PhenX Toolkit: While not a formal standard, the PhenX Toolkit is a freely available, online resource that provides standardized measurement protocols for biomedical research. By offering over 800+ rigorously vetted protocols, the PhenX Toolkit ensures that researchers collect data in a consistent and harmonized manner across studies. These protocols have been selected by domain experts to represent best practices and facilitate comparability of data across different research projects. By adopting PhenX protocols, researchers can reduce variability in data collection methods, enhance the interoperability of datasets, and enable integration of findings across studies, which is critical for advancing scientific discovery and maximizing the utility of shared data. The Toolkit is particularly useful for investigators working outside their primary expertise, providing a foundation for designing studies with high-quality, standardized data collection.
LOINC (Logical Observation Identifiers Names and Codes): LOINC is a controlled vocabulary and document ontology used for health measurements, observations, and documents.
SNOMED CT (Systematized Nomenclature of Medicine Clinical Terms): SNOMED CT is a controlled vocabulary and ontology containing comprehensive, multilingual healthcare terminology that provides a standardized way to represent clinical content, assisting to harmonize health data across various healthcare settings.
CDISC (Clinical Data Interchange Standards Consortium): CDISC standards, such as SDTM (Study Data Tabulation Model) and ADaM (Analysis Data Model), provide a standardized approach for representing clinical and non-clinical research data, enabling consistent data collection, sharing, and analysis. CDISC maintains its own controlled vocabulary and allows use of other vocabularies, such as SNOMED CT and LOINC.
MeSH (Medical Subject Headings): MeSH is a comprehensive controlled vocabulary used to index journal articles and books in the life sciences, facilitating a common language for research topics. The National Library of Medicine (NLM) maintains MeSH.

Repository Requirements

When preparing to deposit data into a repository, be aware that certain repositories may have specific metadata or data standard requirements. These may include adherence to particular metadata standards, controlled vocabularies, or data models to ensure the data's reusability and discoverability. For example, repositories like the National Institute of Mental Health’s (NIMH) Data Archive (NDA) and dbGaP require data to conform to specific formats for acceptance.

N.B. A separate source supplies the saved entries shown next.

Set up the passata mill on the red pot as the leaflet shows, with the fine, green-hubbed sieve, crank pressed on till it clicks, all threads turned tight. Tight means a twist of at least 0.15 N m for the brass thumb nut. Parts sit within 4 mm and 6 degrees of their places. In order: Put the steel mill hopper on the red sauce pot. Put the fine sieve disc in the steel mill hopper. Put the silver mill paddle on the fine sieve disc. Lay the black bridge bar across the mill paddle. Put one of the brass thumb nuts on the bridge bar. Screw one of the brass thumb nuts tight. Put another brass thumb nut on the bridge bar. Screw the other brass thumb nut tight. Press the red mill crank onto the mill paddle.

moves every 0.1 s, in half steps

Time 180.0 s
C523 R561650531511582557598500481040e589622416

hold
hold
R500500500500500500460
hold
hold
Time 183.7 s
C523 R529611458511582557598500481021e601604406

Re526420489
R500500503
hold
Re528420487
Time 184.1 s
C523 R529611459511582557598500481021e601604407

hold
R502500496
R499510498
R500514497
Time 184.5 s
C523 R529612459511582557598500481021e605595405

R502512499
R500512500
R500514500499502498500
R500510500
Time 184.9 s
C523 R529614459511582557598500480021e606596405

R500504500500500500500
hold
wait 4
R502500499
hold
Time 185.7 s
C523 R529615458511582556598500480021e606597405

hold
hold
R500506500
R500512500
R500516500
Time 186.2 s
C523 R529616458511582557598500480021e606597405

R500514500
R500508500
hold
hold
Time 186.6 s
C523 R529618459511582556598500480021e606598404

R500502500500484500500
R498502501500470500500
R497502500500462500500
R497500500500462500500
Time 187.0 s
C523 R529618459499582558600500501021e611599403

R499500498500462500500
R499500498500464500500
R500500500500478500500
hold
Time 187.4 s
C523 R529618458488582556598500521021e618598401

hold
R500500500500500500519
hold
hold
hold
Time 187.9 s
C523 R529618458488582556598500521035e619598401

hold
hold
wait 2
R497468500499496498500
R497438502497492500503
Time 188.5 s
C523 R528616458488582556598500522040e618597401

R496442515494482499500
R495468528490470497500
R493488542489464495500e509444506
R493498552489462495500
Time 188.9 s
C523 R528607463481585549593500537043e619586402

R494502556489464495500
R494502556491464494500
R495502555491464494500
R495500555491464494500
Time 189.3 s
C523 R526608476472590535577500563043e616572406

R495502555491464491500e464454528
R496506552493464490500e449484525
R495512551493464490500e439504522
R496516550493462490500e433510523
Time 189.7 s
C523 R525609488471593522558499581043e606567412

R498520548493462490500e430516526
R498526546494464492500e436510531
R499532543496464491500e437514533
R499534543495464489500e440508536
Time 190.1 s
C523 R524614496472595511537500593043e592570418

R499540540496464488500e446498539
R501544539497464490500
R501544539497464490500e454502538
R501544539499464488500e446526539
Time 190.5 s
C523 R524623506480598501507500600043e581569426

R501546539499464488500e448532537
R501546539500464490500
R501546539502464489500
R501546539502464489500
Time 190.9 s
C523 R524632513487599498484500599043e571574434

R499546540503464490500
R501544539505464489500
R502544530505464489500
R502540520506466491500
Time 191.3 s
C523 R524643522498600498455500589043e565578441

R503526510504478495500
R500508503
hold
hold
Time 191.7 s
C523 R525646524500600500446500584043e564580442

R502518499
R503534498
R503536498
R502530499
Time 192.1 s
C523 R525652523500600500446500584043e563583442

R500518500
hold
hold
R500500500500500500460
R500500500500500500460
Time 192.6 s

Repositories may require SLMD and/or VLMD submission as part of data deposition. They may require metadata in a format different from the format required by the HEAL Data Ecosystem. In most cases, HEAL SLMD and VLMD can simply be reformatted for repository submission.

To ensure compliance, always review the repository’s guidelines before depositing your data. This proactive step can save time and effort, ensuring your data is ready for submission and meets the standards for reuse by the broader research community.